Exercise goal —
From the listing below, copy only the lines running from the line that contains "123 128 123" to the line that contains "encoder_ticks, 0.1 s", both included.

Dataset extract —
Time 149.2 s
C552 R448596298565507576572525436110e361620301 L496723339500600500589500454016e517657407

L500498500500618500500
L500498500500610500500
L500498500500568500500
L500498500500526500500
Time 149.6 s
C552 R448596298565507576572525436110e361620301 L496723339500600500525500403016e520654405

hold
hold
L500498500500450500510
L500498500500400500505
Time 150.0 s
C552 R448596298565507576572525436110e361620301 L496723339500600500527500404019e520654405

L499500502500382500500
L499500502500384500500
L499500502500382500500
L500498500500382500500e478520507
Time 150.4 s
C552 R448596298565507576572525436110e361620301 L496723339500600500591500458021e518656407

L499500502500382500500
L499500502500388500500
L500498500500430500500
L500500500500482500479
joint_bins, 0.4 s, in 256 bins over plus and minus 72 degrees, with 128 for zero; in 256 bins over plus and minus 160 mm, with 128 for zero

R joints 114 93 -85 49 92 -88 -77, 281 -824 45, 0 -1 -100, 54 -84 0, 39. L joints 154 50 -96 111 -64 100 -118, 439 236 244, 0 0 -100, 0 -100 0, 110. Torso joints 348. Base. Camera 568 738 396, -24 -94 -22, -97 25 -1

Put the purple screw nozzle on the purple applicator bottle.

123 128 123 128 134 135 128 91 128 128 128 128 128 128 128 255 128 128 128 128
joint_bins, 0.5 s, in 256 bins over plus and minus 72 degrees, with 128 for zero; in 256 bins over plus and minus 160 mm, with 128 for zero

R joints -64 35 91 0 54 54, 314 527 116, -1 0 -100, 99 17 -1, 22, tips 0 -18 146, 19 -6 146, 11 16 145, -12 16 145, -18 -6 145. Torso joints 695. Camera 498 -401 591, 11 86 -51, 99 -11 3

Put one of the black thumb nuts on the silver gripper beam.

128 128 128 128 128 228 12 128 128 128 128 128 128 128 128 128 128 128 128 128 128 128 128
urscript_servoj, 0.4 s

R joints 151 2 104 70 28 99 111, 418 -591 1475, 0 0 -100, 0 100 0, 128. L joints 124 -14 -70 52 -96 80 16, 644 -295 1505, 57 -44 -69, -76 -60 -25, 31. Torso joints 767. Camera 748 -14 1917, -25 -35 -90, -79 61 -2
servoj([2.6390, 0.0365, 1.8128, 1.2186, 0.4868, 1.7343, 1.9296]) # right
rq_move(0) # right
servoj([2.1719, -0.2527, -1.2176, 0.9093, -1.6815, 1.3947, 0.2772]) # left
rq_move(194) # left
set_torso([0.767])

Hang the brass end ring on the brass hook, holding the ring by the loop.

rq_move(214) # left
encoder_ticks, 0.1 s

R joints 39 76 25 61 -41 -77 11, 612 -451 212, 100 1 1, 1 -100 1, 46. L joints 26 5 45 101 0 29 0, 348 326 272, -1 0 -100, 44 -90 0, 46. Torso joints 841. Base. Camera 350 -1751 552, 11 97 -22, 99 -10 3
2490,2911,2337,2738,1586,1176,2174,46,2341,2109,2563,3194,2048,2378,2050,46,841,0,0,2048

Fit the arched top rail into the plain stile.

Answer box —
123 128 123 128 134 135 128 91 128 128 128 128 128 128 128 255 128 128 128 128
joint_bins, 0.5 s, in 256 bins over plus and minus 72 degrees, with 128 for zero; in 256 bins over plus and minus 160 mm, with 128 for zero

R joints -64 35 91 0 54 54, 314 527 116, -1 0 -100, 99 17 -1, 22, tips 0 -18 146, 19 -6 146, 11 16 145, -12 16 145, -18 -6 145. Torso joints 695. Camera 498 -401 591, 11 86 -51, 99 -11 3

Put one of the black thumb nuts on the silver gripper beam.

128 128 128 128 128 228 12 128 128 128 128 128 128 128 128 128 128 128 128 128 128 128 128
urscript_servoj, 0.4 s

R joints 151 2 104 70 28 99 111, 418 -591 1475, 0 0 -100, 0 100 0, 128. L joints 124 -14 -70 52 -96 80 16, 644 -295 1505, 57 -44 -69, -76 -60 -25, 31. Torso joints 767. Camera 748 -14 1917, -25 -35 -90, -79 61 -2
servoj([2.6390, 0.0365, 1.8128, 1.2186, 0.4868, 1.7343, 1.9296]) # right
rq_move(0) # right
servoj([2.1719, -0.2527, -1.2176, 0.9093, -1.6815, 1.3947, 0.2772]) # left
rq_move(194) # left
set_torso([0.767])

Hang the brass end ring on the brass hook, holding the ring by the loop.

rq_move(214) # left
encoder_ticks, 0.1 s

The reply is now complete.